«Agora que me envolvi directamente, durante dois dias, lutando até à exaustão, no meio de um inferno de chamas e fumo ardente, procurando defender a humilde casa de meus pais - lugar de memória da minha infância e recanto de paz nos encontros domingueiros de são convívio entre três gerações ? melhor entendo o valor da enorme solidariedade e abnegação do nosso povo. (...)
Mas é triste, de uma tristeza infinita, observar o nosso vasto e rico património florestal e ambiental desaparecer num ápice, perante a nossa impotência, com consequências tão nefastas que provavelmente ainda nem nos demos conta, tal é o estado de pasmo e incredulidade com que olhamos agora, atónitos, estas manchas intermináveis de paisagem negra, bélica, ainda ontem tão fresca e paradisíaca.

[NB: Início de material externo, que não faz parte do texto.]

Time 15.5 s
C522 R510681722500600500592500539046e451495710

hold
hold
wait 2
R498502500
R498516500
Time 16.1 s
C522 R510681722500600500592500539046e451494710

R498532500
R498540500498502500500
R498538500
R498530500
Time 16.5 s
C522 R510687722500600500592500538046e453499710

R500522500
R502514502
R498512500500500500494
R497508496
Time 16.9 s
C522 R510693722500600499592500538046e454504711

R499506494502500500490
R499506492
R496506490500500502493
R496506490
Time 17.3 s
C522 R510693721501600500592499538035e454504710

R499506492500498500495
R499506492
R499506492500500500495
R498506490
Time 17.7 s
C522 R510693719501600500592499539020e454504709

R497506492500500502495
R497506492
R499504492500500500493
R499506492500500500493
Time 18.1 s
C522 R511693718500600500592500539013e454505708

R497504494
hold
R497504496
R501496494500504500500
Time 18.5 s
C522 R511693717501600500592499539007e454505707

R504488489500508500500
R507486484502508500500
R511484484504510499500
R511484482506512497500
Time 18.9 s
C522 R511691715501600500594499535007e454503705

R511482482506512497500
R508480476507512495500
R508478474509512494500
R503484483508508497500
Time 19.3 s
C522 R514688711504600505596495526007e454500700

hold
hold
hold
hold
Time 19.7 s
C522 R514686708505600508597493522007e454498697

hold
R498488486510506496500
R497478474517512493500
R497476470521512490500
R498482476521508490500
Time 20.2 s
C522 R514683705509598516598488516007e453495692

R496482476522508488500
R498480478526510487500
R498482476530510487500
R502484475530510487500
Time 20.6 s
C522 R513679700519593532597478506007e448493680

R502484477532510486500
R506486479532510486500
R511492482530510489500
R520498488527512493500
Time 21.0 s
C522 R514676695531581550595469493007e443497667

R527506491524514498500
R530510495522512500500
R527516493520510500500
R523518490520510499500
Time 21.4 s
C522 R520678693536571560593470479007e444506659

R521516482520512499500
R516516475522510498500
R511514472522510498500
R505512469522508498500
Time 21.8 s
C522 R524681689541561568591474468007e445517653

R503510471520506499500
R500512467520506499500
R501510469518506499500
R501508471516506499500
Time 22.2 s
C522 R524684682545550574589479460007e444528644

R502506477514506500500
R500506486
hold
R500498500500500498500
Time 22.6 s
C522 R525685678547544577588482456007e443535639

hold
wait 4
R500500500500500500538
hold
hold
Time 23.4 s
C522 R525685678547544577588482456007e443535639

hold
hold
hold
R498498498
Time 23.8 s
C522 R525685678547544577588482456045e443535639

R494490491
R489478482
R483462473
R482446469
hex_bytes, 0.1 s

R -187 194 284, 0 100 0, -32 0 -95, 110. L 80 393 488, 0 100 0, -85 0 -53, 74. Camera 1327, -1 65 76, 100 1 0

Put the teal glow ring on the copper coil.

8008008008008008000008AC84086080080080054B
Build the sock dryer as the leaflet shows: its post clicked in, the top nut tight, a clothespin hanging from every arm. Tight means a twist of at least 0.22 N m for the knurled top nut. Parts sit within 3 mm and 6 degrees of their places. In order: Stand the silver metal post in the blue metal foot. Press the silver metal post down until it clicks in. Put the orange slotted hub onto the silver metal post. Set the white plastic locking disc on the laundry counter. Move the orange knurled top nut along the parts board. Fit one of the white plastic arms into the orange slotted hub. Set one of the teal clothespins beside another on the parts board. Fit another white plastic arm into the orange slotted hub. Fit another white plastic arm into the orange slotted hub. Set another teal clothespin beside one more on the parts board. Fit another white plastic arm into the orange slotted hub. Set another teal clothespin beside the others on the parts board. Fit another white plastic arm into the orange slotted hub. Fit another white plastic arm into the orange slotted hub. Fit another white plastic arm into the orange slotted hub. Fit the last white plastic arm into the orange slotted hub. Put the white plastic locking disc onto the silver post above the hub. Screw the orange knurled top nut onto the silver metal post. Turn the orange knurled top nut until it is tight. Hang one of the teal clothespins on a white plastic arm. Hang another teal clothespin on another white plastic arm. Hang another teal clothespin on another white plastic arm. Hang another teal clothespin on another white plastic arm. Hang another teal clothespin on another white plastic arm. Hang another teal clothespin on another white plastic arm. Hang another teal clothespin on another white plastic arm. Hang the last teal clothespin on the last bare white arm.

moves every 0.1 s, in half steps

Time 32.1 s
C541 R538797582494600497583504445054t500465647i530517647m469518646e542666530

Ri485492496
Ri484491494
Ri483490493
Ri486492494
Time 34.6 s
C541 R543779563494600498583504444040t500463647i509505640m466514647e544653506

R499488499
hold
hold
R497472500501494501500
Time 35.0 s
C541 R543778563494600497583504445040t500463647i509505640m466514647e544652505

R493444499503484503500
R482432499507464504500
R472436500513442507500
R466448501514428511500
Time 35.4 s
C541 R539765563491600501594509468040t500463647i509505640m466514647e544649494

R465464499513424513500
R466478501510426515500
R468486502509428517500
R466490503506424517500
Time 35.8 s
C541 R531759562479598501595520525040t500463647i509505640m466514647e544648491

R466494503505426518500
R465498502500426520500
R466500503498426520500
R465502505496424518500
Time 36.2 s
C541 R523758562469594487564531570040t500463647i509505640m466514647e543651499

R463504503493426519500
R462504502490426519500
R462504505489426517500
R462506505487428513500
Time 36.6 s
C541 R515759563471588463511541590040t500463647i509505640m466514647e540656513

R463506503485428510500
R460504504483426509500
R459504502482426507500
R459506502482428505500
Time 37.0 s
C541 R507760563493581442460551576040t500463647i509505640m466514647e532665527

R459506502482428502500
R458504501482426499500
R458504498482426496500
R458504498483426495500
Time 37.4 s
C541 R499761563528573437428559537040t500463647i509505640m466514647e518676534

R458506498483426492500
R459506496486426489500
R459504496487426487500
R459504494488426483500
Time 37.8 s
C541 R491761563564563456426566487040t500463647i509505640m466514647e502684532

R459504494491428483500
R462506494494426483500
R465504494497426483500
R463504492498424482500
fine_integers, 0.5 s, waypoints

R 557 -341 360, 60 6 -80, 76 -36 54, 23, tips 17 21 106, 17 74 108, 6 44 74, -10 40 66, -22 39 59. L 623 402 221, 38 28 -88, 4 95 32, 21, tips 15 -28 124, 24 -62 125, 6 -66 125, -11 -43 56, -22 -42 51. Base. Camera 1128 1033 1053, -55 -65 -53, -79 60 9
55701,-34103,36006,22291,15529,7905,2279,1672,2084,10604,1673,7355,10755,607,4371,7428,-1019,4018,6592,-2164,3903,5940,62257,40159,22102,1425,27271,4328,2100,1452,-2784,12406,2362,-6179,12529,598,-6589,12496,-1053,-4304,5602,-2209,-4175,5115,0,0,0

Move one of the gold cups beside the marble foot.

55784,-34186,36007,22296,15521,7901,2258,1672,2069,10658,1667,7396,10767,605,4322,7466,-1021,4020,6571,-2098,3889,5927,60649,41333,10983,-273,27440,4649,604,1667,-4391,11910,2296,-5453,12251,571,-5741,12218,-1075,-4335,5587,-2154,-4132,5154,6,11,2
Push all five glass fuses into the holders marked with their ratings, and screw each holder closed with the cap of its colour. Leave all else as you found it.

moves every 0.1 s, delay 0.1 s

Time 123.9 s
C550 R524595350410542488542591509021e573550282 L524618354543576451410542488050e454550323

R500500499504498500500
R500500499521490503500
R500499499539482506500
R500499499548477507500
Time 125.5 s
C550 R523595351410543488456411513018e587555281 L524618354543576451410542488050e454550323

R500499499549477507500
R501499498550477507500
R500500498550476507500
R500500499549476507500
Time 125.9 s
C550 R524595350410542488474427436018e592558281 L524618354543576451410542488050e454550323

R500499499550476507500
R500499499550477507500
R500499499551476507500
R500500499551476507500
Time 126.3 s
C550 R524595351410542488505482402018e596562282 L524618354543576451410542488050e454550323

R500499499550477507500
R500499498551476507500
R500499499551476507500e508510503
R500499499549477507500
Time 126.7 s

É este sentimento de raiva interior, que ora se abafa, ora parece explodir, por verificar que os mais pobres continuam os mais sofredores, as suas casas as que ardem, o seu desespero o mais ignorado. Entregues a si próprios e ao seu destino, apenas podem contar consigo e a solidariedade possível. E ficar mais pobres. (...)
Razão tem o meu pai, nos seus lúcidos 75 anos, confessando a um órgão de informação (os novos paparazzi da desgraça!) face ao cenário de tragédia jamais visto na sua aldeia: "Tivesse eu agora 20 ou 30 anos, voltaria a emigrar para bem longe e tão cedo não regressaria a este triste e pobre país."
E nós, valerá a pena ficar? Até quando?»